Joan of Arc ate quince jam before going into battle as it was said to filled her with courage. Nostradamus loved the stuff so much he wrote an entire treatise on it, including a love-potion version that, if passed from mouth to mouth, would strike a woman with ‘a burning of her heart to perform the love-act.’ (Presumably this wouldn’t be the same woman who had slaved for hours over a scalding hot stove, praying desperately for seven different batches of it to set.)

The tale goes that marmalade was invented when Mary Queen of Scots was suffering from sea-sickness (Marie est malade, in the fashionable French spoken in court at the time). Her doctor whipped up a concoction of orange peel and sugar which cured her ailment immediately. It’s more likely, however, that the word comes from ‘marmelo’ – the Portuguese for quince. Sailors and pirates stockpiled jam on board their ships as it became clear that Vitamin C prevented scurvy. Meanwhile, Louis XIV was so passionate about it that he insisted that every meal be finished with jams served in special ornate silver dishes. All of his was made from the fruit gardens at Versailles.

But large-scale jam production did not become possible until the discovery of pasteurization. In 1785 Napoleon Bonaparte offered a reward to anyone who could find a way to preserve large quantities of food for soldiers. It was Chef Nicholas Appert, who worked out that boiling fruit at high temperatures and then sealing in airtight containers kept food safe. Louis Pasteur validated these empirical findings in the next century.

Immigrants to the US brought their own recipes with them, the first book on making jam appeared in this country in the 17th century. Early settlers in New England used other ways of making jam, using molasses, honey and maple sugar to give it the sweet taste. They used pectin obtained from boiling apple peel to use as the thickening agent.

In the early 1800s in the United States, the country was experiencing a surge westward.
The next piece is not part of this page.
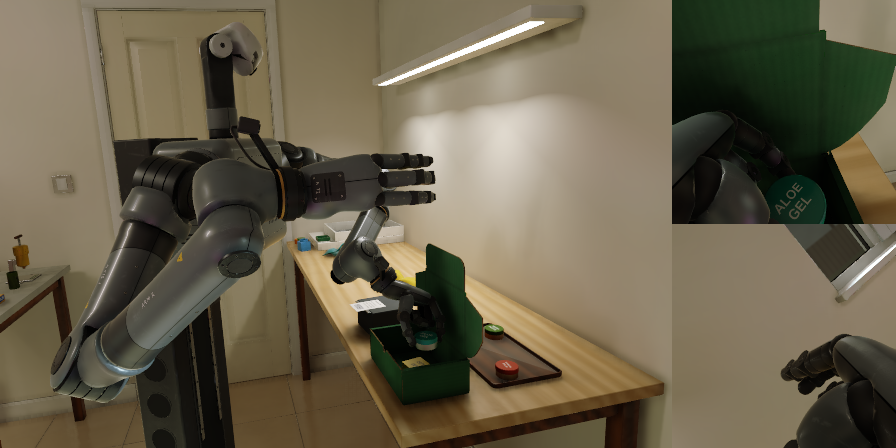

Of the many legendary characters to emerge during this period was John Chapman, better known as Johnny Appleseed. A nursery-man from western Pennsylvania, Chapman walked through the Midwest planting apple orchards. His purpose was to provide crops for the coming pioneers.
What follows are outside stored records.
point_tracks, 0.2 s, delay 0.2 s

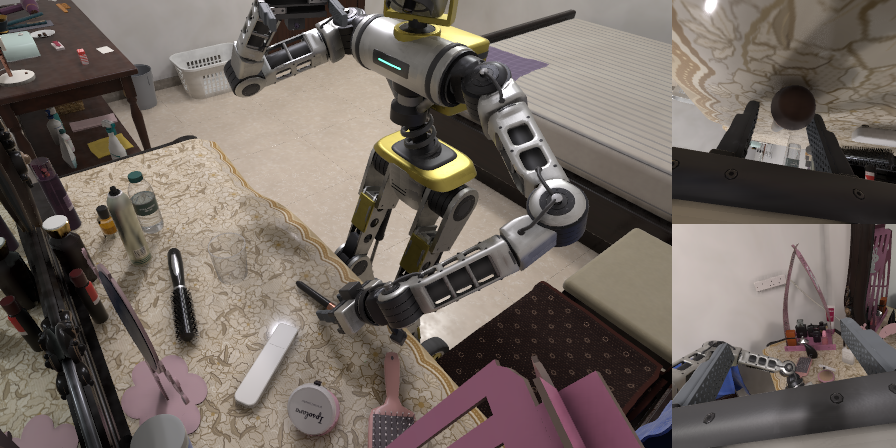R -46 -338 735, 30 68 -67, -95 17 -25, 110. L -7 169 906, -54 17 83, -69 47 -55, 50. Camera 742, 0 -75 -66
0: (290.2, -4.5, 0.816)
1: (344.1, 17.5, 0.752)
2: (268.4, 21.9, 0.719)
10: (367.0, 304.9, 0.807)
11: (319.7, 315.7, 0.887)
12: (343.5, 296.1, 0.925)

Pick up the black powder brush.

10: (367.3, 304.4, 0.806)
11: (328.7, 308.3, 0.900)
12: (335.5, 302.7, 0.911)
One of those pioneers was Jerome Smucker of Ohio who used Chapman’s apples to open a cider mill in 1897. Within a few years, he was also making apple butter. Smucker blended the apple butter in a copper kettle over a wood stove. He and his wife ladled the apple butter into stoneware crocks. She then sold it to other housewives near their home in Wayne County, Ohio.

Fifty years earlier in Concord, Massachusetts, Ephraim Wales Bull finally achieved his goal of cultivating the perfect grape. His rich-tasting Concord grape became enormously popular. In 1869, Dr. Thomas Welch used the Concord grape to launch his grape juice company.

In 1918, Welch’s company made its first jam product, Grapelade. The entire production was purchased by the U.S. Army and shipped to France for consumption by the troops during World War I. When the troops returned to the States after the war, they demanded more of this “Grapelade,” and it was produced in quantity. The company’s trademark Concord grape jelly debuted in 1923.

During WWII in the UK, there was widespread anxiety about a shortage of food. The Women’s Institute came to the rescue. A government grant in 1940 gave them £1,400 to buy sugar for jam. As a result, 1,631 tons of preserves were made in more than 5,000 ‘preservation centers’ in farm kitchens, village halls or sheds. They were largely made by volunteers, under the guidance of the Ministry of Health. 5,300 tons of fruit were preserved between 1940 and 1945.

To appreciate today’s gourmet jam and the artisans that create it. One must look to the past and understand it’s journey from the Kings and Queens who regaled in its delicate creation, the settlers who relied on its nutritional value and sustainability, to troops and sailors that utilized the quick energy jam would provide them during battle.